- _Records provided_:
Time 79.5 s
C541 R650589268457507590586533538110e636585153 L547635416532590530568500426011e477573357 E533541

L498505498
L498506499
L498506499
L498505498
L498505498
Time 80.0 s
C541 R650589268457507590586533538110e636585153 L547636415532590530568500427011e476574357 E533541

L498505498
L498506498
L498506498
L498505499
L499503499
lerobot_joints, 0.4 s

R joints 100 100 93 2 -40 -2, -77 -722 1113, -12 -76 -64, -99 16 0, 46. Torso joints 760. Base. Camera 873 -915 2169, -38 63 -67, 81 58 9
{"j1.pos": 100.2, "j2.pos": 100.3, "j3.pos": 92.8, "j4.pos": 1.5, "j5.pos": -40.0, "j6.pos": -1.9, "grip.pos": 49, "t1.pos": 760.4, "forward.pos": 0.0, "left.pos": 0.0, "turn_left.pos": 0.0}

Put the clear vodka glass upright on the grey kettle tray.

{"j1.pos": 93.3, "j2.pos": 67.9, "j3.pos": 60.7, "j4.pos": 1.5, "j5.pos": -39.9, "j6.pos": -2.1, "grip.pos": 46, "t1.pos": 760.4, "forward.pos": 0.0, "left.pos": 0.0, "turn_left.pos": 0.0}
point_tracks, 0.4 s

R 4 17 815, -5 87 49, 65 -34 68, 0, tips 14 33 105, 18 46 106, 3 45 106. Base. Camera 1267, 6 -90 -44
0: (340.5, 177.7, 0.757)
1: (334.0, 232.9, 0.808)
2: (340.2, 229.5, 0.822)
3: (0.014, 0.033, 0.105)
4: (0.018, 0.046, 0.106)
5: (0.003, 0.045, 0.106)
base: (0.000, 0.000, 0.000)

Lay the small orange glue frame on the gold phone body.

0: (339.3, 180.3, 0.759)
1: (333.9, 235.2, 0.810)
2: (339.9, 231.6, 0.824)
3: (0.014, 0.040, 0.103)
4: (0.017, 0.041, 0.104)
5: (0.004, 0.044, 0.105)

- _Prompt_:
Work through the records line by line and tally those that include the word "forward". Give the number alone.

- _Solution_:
2